MAAG talks abstracts

Daniel Brosch -- The flag algebra of rooted binary trees


While trees are usually considered sparse objects, they turn dense when considering only the leaves to be the "vertices" of a tree. In this setting one defines an (induced) subtree, given by a subset of leaves, to be the smallest tree containing these leaves, where inner vertices of degree 2 are contracted. We can then naturally extend Razborov's flag algebras to this setting, allowing the application of sums-of-squares and moment techniques to extremal questions about trees. We introduce and apply these methods to investigate the inducibility of trees and density profiles of trees.


Diego Cifuentes -- On semidefinite relaxations for noisy estimation problems


We consider estimation problems, in which the goal is to recover a point in an algebraic variety given some noisy estimate. Some special cases include matrix (or tensor) PCA, rotation synchronization, or camera triangulation. We also consider completion problems where, in addition to the noise, some observations are missing. Some special cases include matrix (or tensor) completion, or phase retrieval. We will show that these NP-hard problems can often be solved exactly by means of semidefinite programming under non-adversarial noise.
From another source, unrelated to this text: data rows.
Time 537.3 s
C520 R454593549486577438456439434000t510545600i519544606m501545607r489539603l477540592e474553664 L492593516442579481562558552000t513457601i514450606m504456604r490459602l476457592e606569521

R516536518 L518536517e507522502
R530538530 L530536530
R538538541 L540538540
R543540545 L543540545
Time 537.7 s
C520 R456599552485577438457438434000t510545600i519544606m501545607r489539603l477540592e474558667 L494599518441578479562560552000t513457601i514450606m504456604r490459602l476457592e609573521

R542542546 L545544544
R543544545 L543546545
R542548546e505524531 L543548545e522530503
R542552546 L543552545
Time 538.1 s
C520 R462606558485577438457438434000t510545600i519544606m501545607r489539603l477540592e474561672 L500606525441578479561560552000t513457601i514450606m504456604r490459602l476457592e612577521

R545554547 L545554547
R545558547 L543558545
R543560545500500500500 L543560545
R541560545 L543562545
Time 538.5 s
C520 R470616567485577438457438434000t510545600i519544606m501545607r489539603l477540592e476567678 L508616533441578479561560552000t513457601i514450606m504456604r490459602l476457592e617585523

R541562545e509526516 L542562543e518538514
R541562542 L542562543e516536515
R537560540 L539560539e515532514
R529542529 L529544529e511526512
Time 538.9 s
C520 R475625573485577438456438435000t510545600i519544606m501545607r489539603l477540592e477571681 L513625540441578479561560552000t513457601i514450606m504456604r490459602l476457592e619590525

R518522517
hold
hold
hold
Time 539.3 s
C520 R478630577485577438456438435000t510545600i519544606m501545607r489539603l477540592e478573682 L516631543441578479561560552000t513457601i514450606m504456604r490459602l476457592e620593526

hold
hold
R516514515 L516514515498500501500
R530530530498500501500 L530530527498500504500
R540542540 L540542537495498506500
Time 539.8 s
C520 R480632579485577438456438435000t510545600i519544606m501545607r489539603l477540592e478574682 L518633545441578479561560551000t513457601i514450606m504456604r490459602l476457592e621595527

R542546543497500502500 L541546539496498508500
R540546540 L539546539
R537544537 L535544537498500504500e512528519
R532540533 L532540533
Harm Derksen -- Invariant Theory and Field Theory for Computer Vision


Polynomial and Rational functions that are invariant under spatial symmetries are very useful in computer vision. In my talk I will focus on the problem of computing invariants of 3D objects such as points, lines, conics from a single 2D projection. In many situations, one can prove that no non-constant invariants can be computed from a single 2D image. I will also discuss joint work with John Christian (Georgia Tech) and Ryan Watkins (NASA) on using

invariants of craters in images of the moon's surface for space navigation.


Papri Dey -- Spectral Factorization and Polynomials with Lorentzian signature


This talk has two parts. In the first part, I shall talk about a polynomial time algorithm to compute spectral factorization of a nonnegative matrix polynomial. This provides an approximation theory to certify positivity of a nonnegative matrix polynomial via computing the Jordan Normal Form of a complex matrix. In the second part, I shall introduce the notion of polynomials with Lorentzian signature which unifies the notions of Lorentzian polynomials and hyperbolic polynomials and satisfies the Hodge-Riemann (HR) relations of degree <=1. The first part of the talk is joint work with Nick Ryder, Ravi Kannan, and Nikhil Srivastava.


Heide Gluesing-Luerssen -- Decompositions of q-Matroids using Cyclic Flats


A q-matroid is the q-analogue of a (classical) matroid. Its ground space is a finite-dimensional vector space over a finite field, and the rank function is defined on the lattice of subspaces. The required properties of the rank functions (boundedness, monotonicity, and submodularity) are the natural generalization of classical matroids. After an introduction to the basic notions of q-matroids and their relevance for coding theory, we turn to the cryptomorphisms known for matroids and give a brief overview of their q-analogues. This will bring us to cyclic flats and our first result which states that the cyclic flats along with their rank values fully determine the q-matroid. Thereafter, we will consider direct sums of q-matroids and show that the collection of cyclic flats of a direct sum consists exactly of all direct sums of the cyclic flats of the two summands. This will allow us to define and characterize irreducible q-matroids and show that every q-matroid can be decomposed into irreducible ones. The decomposition is unique in a natural way.


Amy Huang -- An old problem in linear algebra relevant to quantum information theory and complexity theory, and what modern algebraic geometry can tell us about it.


A linear subspace of the space of b x c matrices is of bounded rank r if no matrix in the space has rank greater than r. Such spaces have been studied for a long time, but little is known about them. I'll explain classical and modern results about them, and why people in complexity theory and quantum information theory care about them. 


Svetlana Poznanović  -- Using Polytopes to Improve RNA Branching Predictions


Minimum free energy prediction of RNA secondary structures is based on the Nearest Neighbor Thermodynamics Model. While such predictions are typically good, the accuracy can vary widely even for short sequences, and the branching thermodynamics are an important factor in this variance. Recently, the simplest model for multiloop energetics - a linear function of the number of branches and unpaired nucleotides - was found to be the best. We develop a branch-and-bound algorithm that finds the set of optimal parameters with the highest average accuracy for a given set of sequences. The search uses the branching polytopes for RNA sequences. Our analysis shows that previous ad hoc parameters are nearly optimal for tRNA and 5S rRNA sequences on both training and testing sets.